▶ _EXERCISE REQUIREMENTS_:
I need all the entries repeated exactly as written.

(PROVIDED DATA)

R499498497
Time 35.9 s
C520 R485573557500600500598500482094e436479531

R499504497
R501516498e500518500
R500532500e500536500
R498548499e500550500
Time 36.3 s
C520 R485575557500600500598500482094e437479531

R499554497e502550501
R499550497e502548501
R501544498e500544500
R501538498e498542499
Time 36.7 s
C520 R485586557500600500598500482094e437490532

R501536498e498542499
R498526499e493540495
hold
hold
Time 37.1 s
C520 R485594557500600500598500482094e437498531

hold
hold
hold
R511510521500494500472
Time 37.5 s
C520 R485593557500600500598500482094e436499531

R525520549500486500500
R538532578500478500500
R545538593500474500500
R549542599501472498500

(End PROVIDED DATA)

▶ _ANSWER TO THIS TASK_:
R499498497
Time 35.9 s
C520 R485573557500600500598500482094e436479531

R499504497
R501516498e500518500
R500532500e500536500
R498548499e500550500
Time 36.3 s
C520 R485575557500600500598500482094e437479531

R499554497e502550501
R499550497e502548501
R501544498e500544500
R501538498e498542499
Time 36.7 s
C520 R485586557500600500598500482094e437490532

R501536498e498542499
R498526499e493540495
hold
hold
Time 37.1 s
C520 R485594557500600500598500482094e437498531

hold
hold
hold
R511510521500494500472
Time 37.5 s
C520 R485593557500600500598500482094e436499531

R525520549500486500500
R538532578500478500500
R545538593500474500500
R549542599501472498500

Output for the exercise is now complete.